Siccome la giurisprudenza nazionale ha stabilito che il senatore eletto in ritardo per errore ha diritto a tutti gli arretrati, ma quelli erogati per errore a un altro non possano essere defalcati, prorogando le cose lo Stato si troverà a pagare due volte per lo stesso seggio. Proprio come accaduto con il “povero” Faggiano. Per Boccardi il conteggio dei cedolini partirà dal 23 marzo 2018: fanno già tre anni di doppi emolumenti, ma ogni giorno che passa il conto sale. Evidenti i profili di danno erariale, senza scomodare questioni più raffinate come l’effettiva rappresentatività del corpo elettorale, la legittima proclamazione dei senatori, le leggi, i regolamenti e quant’altro.

“Non riesco a darmi una spiegazione”, sbotta Boccardi che lamenta di aver mandato fior di solleciti alla Casellati “ma una volta mi dicono che c’è il Covid, poi che c’è la crisi di governo, poi l’insediamento di un altro e ogni volta si rinvia la decisione quando la procedura per calendarizzare il voto durerà sì e no 15 minuti e basta metterla all’ordine del giorno perché se il voto non viene richiesto la sostituzione diventa definitiva d’ufficio”. Inutili finora i solleciti della stessa Giunta “affinché la Conferenza dei Gruppi parlamentari inserisca al più in calendario l’esame della proclamazione” che attende solo quel passaggio in mancanza del quale non può perfezionare la verifica dei poteri del Senato della Repubblica che avrebbe concluso da mo’.

“Il mio cliente – sostiene l’avvocato Gianluigi Pellegrino – è vittima di un’inerzia dovuta senz’altro a pressioni politiche, a questo punto non c’è altra spiegazione nel contravvenire alla legge e al regolamento del Senato. Che vuole che le dica, cane non mangia cane”. Boccardi del resto ha gioco facile a ricordare che tutte le forze politiche hanno votato a favore della sua proclamazione e conseguente decadenza della Minuto salvo la Lega di Matteo Salvini. Il caso vuole che la senatrice illegittima sia la compagna di Davide Bellomo che è il capogruppo della Lega in Regione Puglia. Non solo. La Minuto, sentendosi abbandonata dal partito che le ha votato contro, si palesò tra i “volenterosi” pronti a sostenere Giuseppe Conte, nella speranza – furono le ricostruzioni – che il passaggio nelle fila della maggioranza l’aiutasse a tenere il posto ormai pesantemente in bilico (ma l’operazione non si perfezionò mai).

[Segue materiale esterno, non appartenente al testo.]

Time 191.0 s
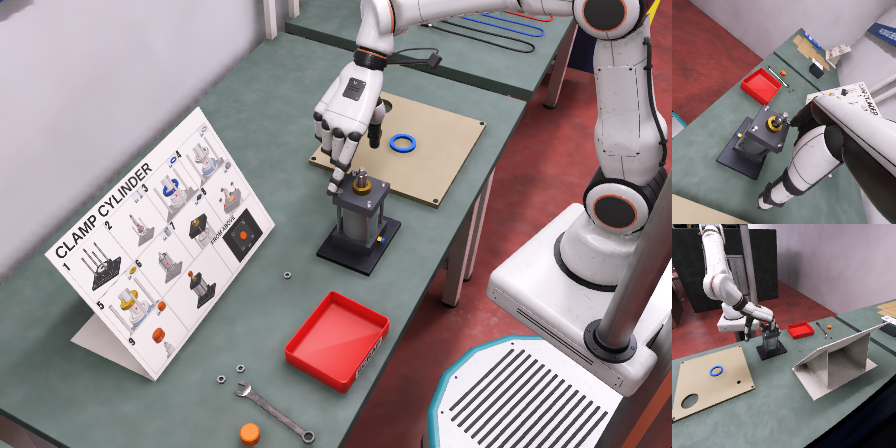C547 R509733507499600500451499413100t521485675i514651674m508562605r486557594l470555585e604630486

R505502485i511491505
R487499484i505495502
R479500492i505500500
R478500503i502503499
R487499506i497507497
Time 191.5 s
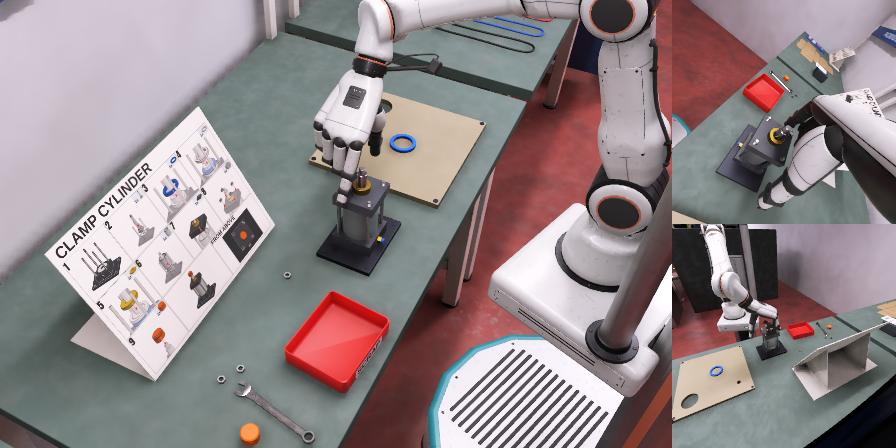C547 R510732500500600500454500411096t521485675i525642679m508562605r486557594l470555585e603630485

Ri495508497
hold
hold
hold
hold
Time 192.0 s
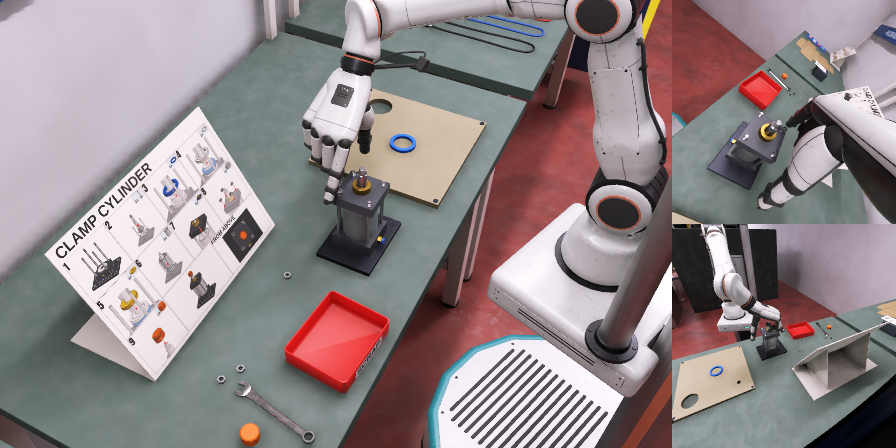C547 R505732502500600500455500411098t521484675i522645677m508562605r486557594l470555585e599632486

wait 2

Interrogata sulle motivazioni della calendarizzazione mancata, la Casellati non risponde. Il suo ufficio stampa sostiene che la presidente abbia messo la questione all’ordine del giorno e che a farla slittare è la capigruppo. A richiesta di indicare quante volte e quando non risponde, ma ricorda l’esistenza di una delibera “o un tacito accordo dei capigruppo per dare priorità alle misure per l’emergenza Covid”. Così in una delle due Camere dove da un anno si lamenta di non toccar palla sui decreti emergenziali (con relativi rischi democratici) si scopre che non c’era un minuto per la Minuto. Almeno per evitare il danno e la beffa del seggio pagato due volte.